Replying to Avatar hodlbod

This is the most nuanced take I've seen on this subject yet.

First of all, yes, I agree github is not ideal and we should move NIPs elsewhere. But so far no one has stepped up to build a viable replacement, so for now we have to deal with the two-tier system through culture, by encouraging devs not to worry about things not getting merged. I personally have 10+ unmerged open PRs which are in varying levels of implementation in my stuff. Having them unmerged is 1. an invitation to collaborate, and 2. a signal that they're not adopted widely.

As far as lexicons go, when I was designing my own protocol that was the direction I was taking things. I'm still sympathetic to the idea, except for what you pointed out about control over the lexicon. Numeric identifiers are much better, because they're neutral — *if* we can get into a good habit of publicly signaling their use and adoption. That's not trivial of course, and points back to my first paragraph.

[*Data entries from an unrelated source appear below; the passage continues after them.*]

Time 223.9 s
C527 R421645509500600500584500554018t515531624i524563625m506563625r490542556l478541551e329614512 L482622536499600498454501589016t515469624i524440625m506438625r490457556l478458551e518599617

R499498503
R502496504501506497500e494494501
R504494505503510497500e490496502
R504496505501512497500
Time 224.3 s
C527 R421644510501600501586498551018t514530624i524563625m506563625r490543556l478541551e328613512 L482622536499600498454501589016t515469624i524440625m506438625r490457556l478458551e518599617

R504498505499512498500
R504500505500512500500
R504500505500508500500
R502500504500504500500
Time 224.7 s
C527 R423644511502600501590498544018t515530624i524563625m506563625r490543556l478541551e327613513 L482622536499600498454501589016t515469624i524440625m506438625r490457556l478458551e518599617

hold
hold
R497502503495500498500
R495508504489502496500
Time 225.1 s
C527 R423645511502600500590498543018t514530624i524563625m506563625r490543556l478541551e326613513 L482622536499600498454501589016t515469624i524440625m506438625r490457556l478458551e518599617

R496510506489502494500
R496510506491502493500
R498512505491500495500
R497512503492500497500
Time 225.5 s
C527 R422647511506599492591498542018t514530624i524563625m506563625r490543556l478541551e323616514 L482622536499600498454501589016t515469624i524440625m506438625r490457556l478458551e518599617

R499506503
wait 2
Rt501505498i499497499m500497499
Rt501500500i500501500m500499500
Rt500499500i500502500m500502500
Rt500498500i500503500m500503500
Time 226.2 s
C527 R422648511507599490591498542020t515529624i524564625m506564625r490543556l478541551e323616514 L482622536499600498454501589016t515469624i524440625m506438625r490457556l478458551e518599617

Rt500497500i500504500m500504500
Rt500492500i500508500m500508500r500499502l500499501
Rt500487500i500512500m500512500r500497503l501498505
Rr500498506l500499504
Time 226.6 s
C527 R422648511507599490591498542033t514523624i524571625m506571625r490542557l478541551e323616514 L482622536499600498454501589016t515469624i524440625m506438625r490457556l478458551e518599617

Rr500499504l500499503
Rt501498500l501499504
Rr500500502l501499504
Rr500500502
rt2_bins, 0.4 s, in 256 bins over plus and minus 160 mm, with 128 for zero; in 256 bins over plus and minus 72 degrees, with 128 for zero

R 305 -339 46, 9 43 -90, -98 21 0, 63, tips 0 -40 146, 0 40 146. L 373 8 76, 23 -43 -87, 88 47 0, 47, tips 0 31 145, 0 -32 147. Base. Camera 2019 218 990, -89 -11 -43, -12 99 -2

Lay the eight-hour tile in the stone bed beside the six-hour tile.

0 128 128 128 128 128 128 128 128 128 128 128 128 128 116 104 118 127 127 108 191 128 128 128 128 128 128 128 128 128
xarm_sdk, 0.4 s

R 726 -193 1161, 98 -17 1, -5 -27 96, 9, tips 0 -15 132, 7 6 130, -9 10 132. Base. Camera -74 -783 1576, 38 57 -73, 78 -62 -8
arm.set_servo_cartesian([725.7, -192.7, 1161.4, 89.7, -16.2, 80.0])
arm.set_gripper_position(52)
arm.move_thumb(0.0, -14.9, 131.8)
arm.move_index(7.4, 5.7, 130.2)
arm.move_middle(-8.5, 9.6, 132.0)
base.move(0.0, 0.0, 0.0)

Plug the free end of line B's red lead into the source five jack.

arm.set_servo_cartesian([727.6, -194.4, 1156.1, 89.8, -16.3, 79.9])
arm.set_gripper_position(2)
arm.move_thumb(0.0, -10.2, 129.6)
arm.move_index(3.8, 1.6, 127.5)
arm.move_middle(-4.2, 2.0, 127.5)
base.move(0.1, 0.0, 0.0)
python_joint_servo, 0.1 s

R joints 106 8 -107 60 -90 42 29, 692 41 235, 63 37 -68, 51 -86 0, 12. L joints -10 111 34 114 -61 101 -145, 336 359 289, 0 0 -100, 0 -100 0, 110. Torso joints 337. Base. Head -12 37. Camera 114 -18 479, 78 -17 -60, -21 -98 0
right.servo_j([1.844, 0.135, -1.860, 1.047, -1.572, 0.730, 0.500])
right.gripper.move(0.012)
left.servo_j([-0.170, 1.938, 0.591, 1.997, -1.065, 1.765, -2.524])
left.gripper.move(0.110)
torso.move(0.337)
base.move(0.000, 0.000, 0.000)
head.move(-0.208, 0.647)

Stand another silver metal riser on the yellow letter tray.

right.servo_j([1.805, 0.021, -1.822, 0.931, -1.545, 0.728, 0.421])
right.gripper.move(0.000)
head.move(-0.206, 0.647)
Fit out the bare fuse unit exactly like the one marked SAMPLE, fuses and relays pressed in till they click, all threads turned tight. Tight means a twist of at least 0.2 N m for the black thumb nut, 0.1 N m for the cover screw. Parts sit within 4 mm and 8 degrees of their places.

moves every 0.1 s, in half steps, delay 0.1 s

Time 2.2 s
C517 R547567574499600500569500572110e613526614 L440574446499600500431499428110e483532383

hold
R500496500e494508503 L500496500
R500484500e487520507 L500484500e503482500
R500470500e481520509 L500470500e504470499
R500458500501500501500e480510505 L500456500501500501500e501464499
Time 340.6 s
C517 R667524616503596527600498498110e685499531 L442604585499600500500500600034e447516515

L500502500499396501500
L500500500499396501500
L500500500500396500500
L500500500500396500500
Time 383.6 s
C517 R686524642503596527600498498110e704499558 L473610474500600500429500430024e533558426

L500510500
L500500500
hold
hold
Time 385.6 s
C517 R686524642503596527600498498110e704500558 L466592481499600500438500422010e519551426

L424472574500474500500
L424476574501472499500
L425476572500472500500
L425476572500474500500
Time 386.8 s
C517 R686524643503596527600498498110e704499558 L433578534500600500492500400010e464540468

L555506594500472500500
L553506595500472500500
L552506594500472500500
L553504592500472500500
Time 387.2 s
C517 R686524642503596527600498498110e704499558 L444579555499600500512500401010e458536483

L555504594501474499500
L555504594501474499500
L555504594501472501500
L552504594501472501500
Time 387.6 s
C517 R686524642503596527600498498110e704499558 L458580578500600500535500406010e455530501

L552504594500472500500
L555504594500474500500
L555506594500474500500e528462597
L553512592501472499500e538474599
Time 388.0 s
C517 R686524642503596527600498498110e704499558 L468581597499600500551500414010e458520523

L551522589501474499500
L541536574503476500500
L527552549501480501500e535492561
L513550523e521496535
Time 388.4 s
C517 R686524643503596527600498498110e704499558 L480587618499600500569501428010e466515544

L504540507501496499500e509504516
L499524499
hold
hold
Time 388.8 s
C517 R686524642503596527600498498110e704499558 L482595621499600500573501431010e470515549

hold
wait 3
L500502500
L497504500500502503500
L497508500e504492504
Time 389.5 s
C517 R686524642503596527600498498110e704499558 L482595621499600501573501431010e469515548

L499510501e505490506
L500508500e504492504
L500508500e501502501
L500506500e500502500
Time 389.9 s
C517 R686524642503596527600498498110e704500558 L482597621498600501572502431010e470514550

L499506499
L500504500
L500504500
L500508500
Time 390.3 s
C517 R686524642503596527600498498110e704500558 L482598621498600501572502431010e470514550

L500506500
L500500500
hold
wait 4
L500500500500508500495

As far as specificity, the terseness and ambiguity is (I think) one of nostr's strengths. I could be wrong about this, because it basically goes against all the conventional wisdom of specification writing, so we'll see if it works out in practice. But specifying the minimum interoperability surface area allows there to be more flexibility in how a given data format can be used. This can lead to inconsistent UX, which is a problem but something devs are motivated to work through because it aligns with their interests, or it can lead to innovative new ideas. In either case though, it forces devs to be more conservative about how they treat events, encouraging defensive coding (in case of deliberately malformed events as an attack) and wider interoperability. This is an adaptive approach rather than a validate-and-throw-away approach.

I think your argument is by far the strongest for what we have now (neutral labelling, flexibility, wide berth, better of a petri dish for new ideas...). The biggest issue for me is that this more ambiguous approach pushes too much of the cognitive load over to users. Many of these benefits accrue to the devs directly and to the users in a roundabout way. Better the opposite I think, have the benefits accrue to the users directly and to the devs in a roundabout way.

Also while I agree devs are motivated to work through the inconsistent UX, it becomes hard to channel that motivation to concrete action. You have 3 clients doing it one way, 3 clients doing it another way, and 3 clients yet another way. All 9 are hearing complaints from users and feeling motivated to work things out, but work things out how? Often it becomes a very tense and drawn-out game of paper scissors rock.

I think a lot of this falls into the class of problems for which no later decision can make up for the absence of an earlier decision. And lexicons do force those decisions much earlier.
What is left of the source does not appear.